That is why we feel very confident using that TPP and those benchmarks.
Yeah. JD, you used the psoriasis and then atopic dermatitis as the analog to the AA because AA, we have not seen biologics approved. Is that true in your market research with this respect, the potential TPP? You'll be used naive to JAK inhibitor and then maybe even after. What's the line of therapy you're using? The reason I ask that is that some of the investors are asking, JAK inhibitor is now having high sales in the AA. Why do we think this can be a blockbuster opportunity for you?
Yeah. No, it's a really good point. Part of that is driven by the fact that physicians don't want to use a JAK inhibitor. There was an independent survey published recently. We touched on it in our earnings call that as much as three quarters to two thirds of dermatologists won't even use a JAK. Against that background, those docs, many of them, are comfortable to use a biologic. That's basically one simple answer. Why does the market grow? Why are more people treated with medicine? If the first medicine is one that a doctor is uncomfortable to prescribe, the addressable patient population increases if they're comfortable to use a biologic. If we thought the segment was this large with JAK, it could be this large with a biologic.
Yeah, one of the things that came out from that market research. It's also precedented. I mean, again, RA is a great example. Before infliximab was approved, sulfasalazine's gold. It was actually a very small market with very few penetrated drugs. Even after first infliximab and then Enbrel or etanercept were approved, nobody thought it would grow and support six TNF biologics. It did in the number of people that are treated with these is enormous. We think that similar can happen. For the JAK inhibitor sales, they sell a few billion dollars, but it's all combined. They do not break it out potentially. We do think that alopecia as a component of that can reach at least in the $500 million range, especially as they continue to move and more JAK center, especially with RINVOQ coming in.
All of that's just background. We think with the biologic mechanism, it doesn't impact it. We think we can grow that market substantially.
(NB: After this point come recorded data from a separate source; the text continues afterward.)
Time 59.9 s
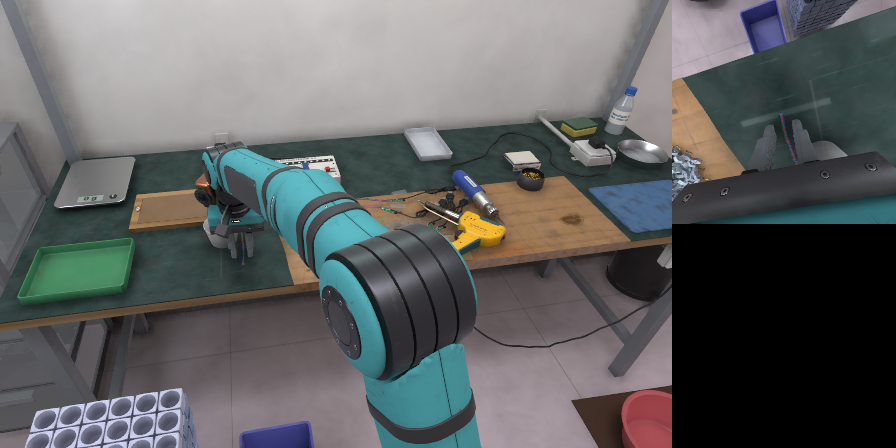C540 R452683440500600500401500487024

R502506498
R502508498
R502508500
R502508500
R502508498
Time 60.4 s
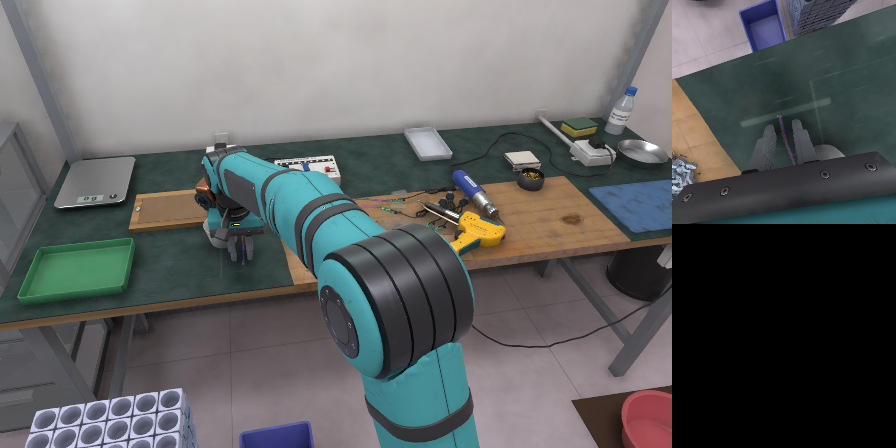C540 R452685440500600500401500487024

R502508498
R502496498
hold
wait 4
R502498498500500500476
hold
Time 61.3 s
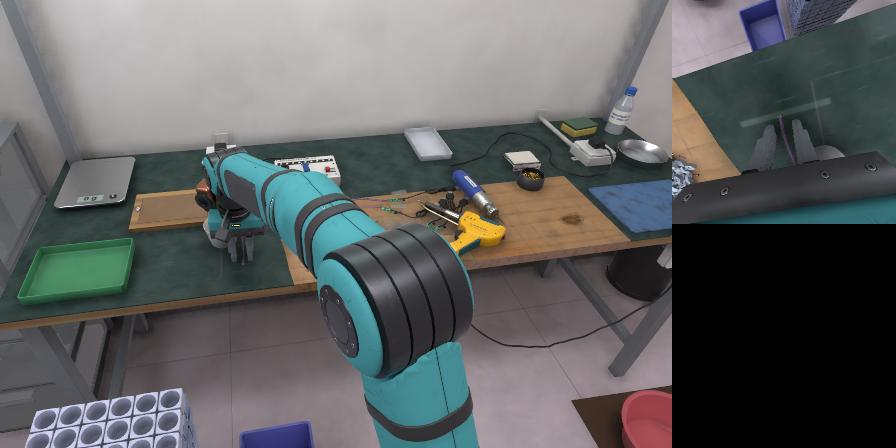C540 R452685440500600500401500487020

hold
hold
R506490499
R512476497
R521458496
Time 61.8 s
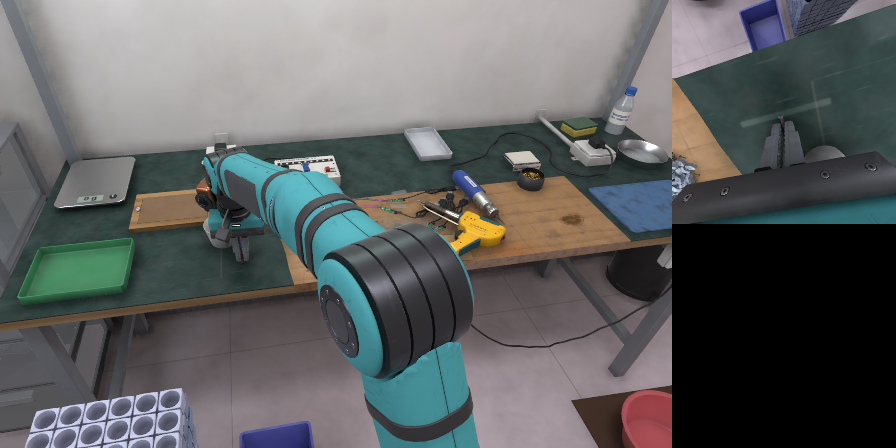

Yeah. Another point in terms of the benchmark, because we do see that RINVOQ, they report some phase II AA data as well. Very impressive on the efficacy side. You used the low-dose Olumiant as the benchmark. How much the delta in your market research, they say, OK, you're taking this here, but I have a lot of other advantages we just discussed that they still prefer using this over JAK inhibitor. How likely that RINVOQ will also expand the JAK inhibitor market?
Yeah. I think, first of all, just as an immunologist, RINVOQ is sort of like the best JAK inhibitor. Every indication, it beats up on all the other JAK inhibitors. It's really strong on the target. And it's one of the best JAK inhibitors that I think we know of. I think RINVOQ's data was important for the JAK inhibitor class. It's important for it to win in the preference against the other JAKs that it competes against. Its efficacy is extremely high. It still carries all the other baggage. If anything, part of why RINVOQ is as efficacious as it is, it also carries some of the toxicity with it because it's on the same axis. It has more acne. It has more things that you have to mind as a physician.
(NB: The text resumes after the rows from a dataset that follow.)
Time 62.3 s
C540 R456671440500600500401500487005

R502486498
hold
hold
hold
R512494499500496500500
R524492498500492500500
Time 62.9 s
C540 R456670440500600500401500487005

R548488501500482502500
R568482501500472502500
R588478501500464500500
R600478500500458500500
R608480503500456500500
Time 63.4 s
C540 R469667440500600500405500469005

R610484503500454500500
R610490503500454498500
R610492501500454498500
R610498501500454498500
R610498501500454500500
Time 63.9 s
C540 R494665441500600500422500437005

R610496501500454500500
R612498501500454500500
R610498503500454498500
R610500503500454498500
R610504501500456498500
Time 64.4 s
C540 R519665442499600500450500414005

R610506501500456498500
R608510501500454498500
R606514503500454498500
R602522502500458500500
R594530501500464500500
If it's even a little bit more poorly tolerated and you have to discontinue it, now you're fighting against the discontinuation of hair loss. All of the same features apply. We don't think it actually impacts the positioning of the biologic because, again, Dupixent and RINVOQ are both approved in atopic dermatitis. Xeljanz and Humira, it still won't change that.
Got it. OK, great. Before we move on to AD, take a quick step back because back to the phase II, the expectation, understanding this is a phase II, dose finding, relatively small size compared to the phase III hundreds patient. I know you haven't formally disclosed the powering assumption. What you can tell investors, say, OK, how the study is powered and what's the benchmark? Is that fair to say this trial does not necessarily have to see the statistical significance? Obviously, you would like to see. If you see enough signal, you can move to the next step.
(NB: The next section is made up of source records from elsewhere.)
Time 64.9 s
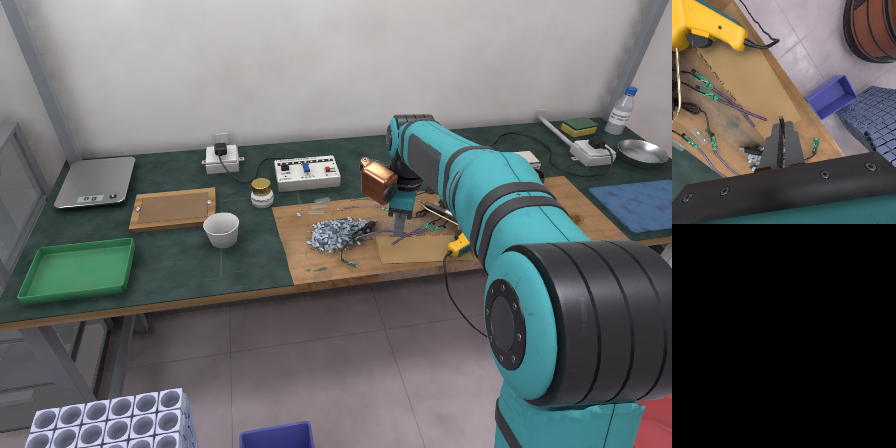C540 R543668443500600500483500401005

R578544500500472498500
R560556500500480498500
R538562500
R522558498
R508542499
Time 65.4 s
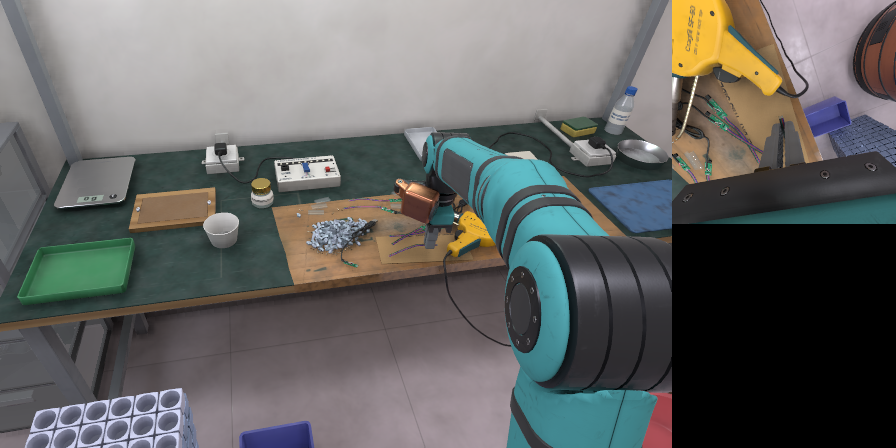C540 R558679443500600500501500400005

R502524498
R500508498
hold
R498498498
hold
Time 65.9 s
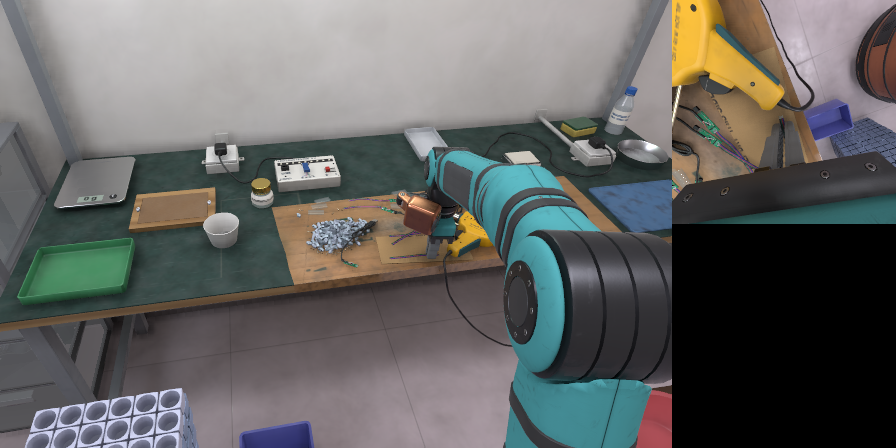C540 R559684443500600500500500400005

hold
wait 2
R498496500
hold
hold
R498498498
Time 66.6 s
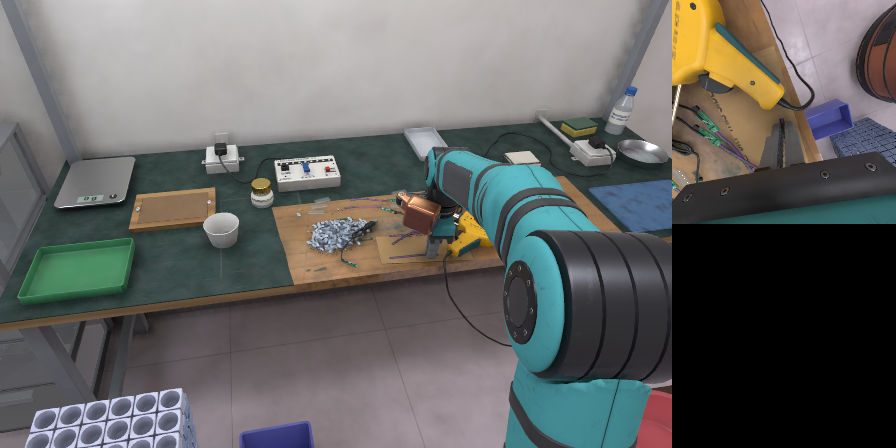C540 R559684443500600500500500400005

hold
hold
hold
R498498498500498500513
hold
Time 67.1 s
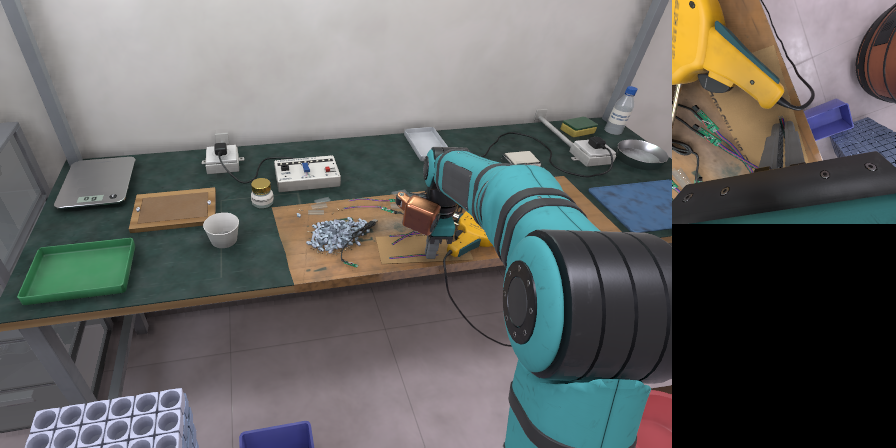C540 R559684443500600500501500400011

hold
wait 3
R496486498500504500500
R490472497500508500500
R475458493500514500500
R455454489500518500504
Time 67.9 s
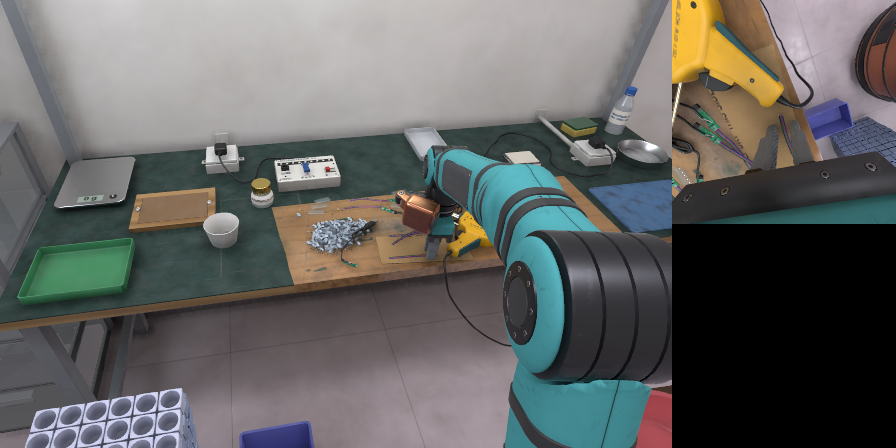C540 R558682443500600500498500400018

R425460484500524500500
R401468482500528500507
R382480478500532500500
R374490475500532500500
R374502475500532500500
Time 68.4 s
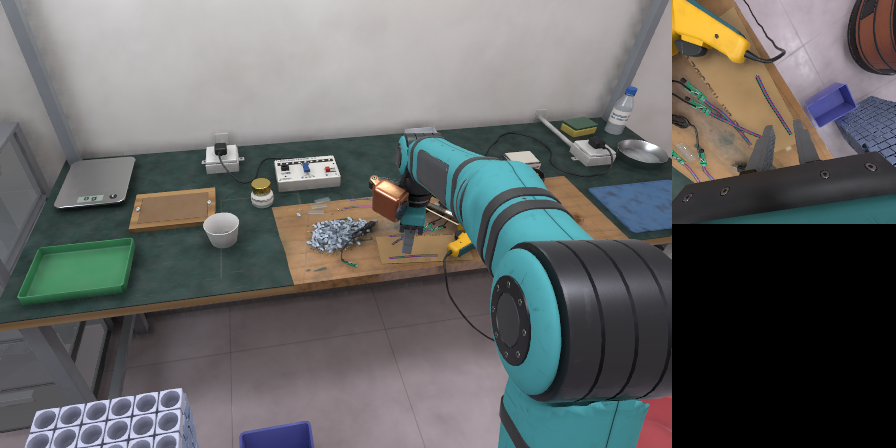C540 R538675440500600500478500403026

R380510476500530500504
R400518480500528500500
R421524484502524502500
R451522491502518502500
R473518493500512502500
Yeah, sure. Yeah. I mean, it's generally our practice at Nektar. When we report the data, we'll give you all of the design of the study, the statistical considerations. You can look at our atopic derm presentation in June where we really covered that really deeply. What I can say now before the top line next month is that this is about 100 people, like I said, just under 100 patients were enrolled. Our strategy is, A, in this patient population, you have a level of understanding of the placebo response rate. Patients that are severe and very severe really don't spontaneously regrow their hair. If we were doing a study in moderate patients, different story. There's a lot more regrowth. In severe to very severe, people have had long episodes. For many of these people, for many years, they've had alopecia.
It would be unusual for them to suddenly see a spontaneous regrowth. That's partly why you can make decisions around the sample size and total. The other thing is our primary endpoint, like I mentioned, is a continuous endpoint. Unlike a dichotomous endpoint, you do not get the full curve and every time point that fits into the continuous endpoint model when you use the statistics to fit the data. By using all of those considerations, we designed the study as such and powered to meet the difference. We will report the results next month. In terms of your second question, I mean, if you just take a step back, fundamentally, the purpose of a phase 2B dose range finding study is to set your dose for phase II.
Those studies do not fundamentally or formally or from a regulatory standpoint need to meet statistical significance. In fact, I can rattle off many examples of phase II studies that did not meet stat-sig, but that clearly allowed you to pick the dose and then had successful phase 3s. That is common. There is no regulatory requirement for that. I guess formally, from the standpoint of your question, it is true. We think that there is a really good chance for rezpegaldesleukin and its mechanism of action and the role of Tregs in this disease and underlying the pathology of alopecia to be efficacious.
Yeah. OK. Yes, we're all with that. We look forward to that data readout. I think you have a very decent chance to meet the statistical significance and the benchmark for the low-dose alumim. OK, quickly move on to the AD. It's supposed to be a major part of the story. Also, it's because of the proximity of the data readout for AA. A lot of investors care about the readout. That's why we spend a bit more time. AD, that's another next very major catalyst for Nektar early next year. Just to remind us, what do you expect to show us in terms of the maintenance and the rescue, the cohort and a little bit complicated design? I think the purpose of that trial is very meaningful because you want to show differentiation compared to other biologics.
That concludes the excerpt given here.